L'état de santé peut exercer une influence sur
les performances économiques également par des canaux plus
indirects. D'après Bloom et Canning (2000), une meilleure santé
et une espérance de vie plus longue sont autant d'incitations à
investir dans l'éducation, dont les rendements sont alors
mécaniquement plus élevés. DEL ROSSO et MAREK (1996),
s'appuyant sur l'expérience d'un grand nombre de projets menés
par la Banque Mondiale, en Afrique et ailleurs, montrent que les conditions de
nutrition et de santé des enfants améliorent les taux de
scolarisation et les résultats scolaires et réduisent
l'absentéisme des enfants à l'école.
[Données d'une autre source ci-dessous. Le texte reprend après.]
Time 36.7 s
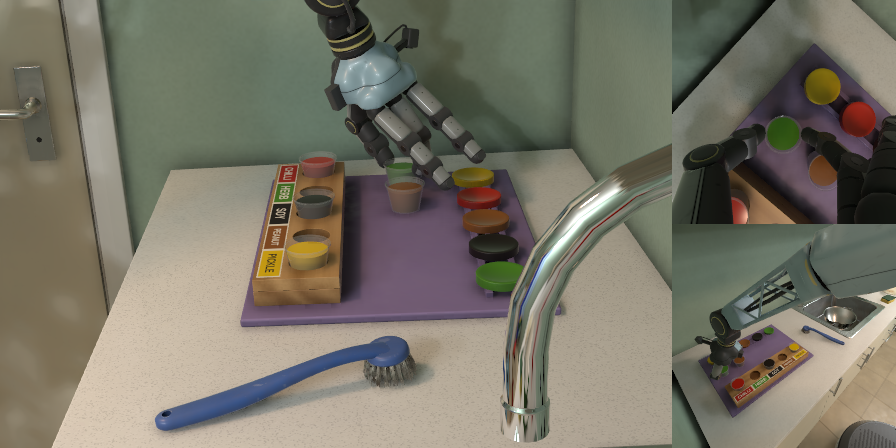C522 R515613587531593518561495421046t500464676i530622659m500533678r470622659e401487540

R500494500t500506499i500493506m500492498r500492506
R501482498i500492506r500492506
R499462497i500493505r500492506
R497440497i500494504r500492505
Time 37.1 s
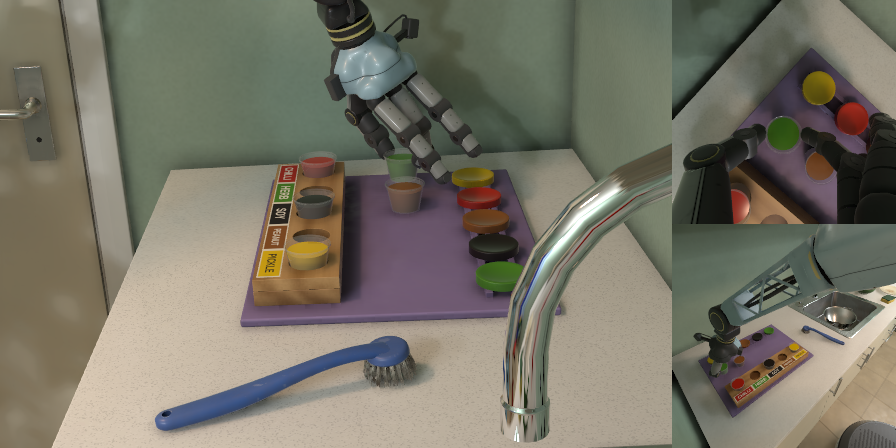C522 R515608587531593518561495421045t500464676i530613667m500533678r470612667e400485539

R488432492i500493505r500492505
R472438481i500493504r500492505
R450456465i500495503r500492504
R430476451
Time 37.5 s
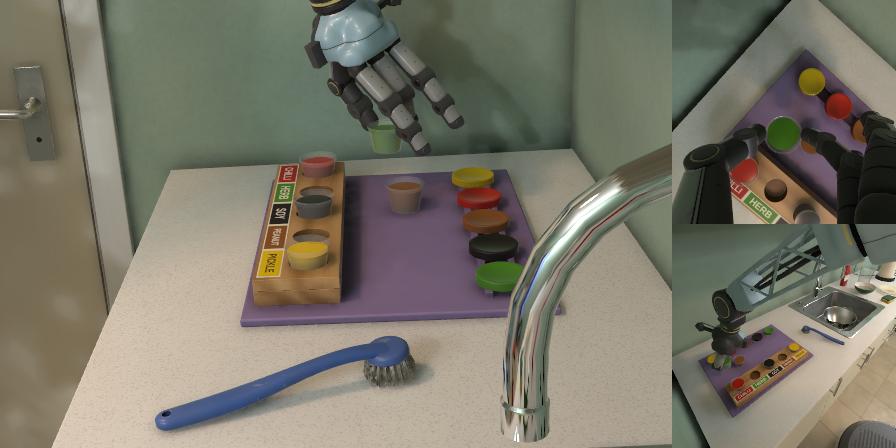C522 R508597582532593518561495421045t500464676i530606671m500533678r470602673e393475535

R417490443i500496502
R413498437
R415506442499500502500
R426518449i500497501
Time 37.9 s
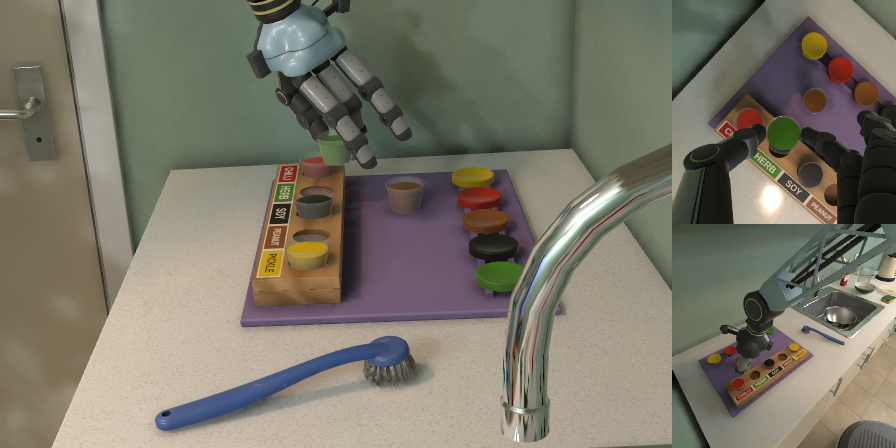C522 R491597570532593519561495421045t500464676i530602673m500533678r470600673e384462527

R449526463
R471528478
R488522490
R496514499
Un autre exemple de
ce lien entre santé et éducation est fourni par MIGUEL et KREMER
(2004), qui ont montré à partir d'une évaluation
randomisée menée au Kenya que l'administration de vermifuges aux
enfants pouvait constituer une action efficace pour l'amélioration et le
rendement du système scolaire.
D'autres canaux ont été étudiés.
BLOOM et CANNING (2000) indiquent qu'une plus grande longévité
conduit à un accroissement de l'épargne, nécessaire pour
couvrir les besoins des individus au-delà de l'âge de la retraite.
Il y aurait également un « dividende démographique »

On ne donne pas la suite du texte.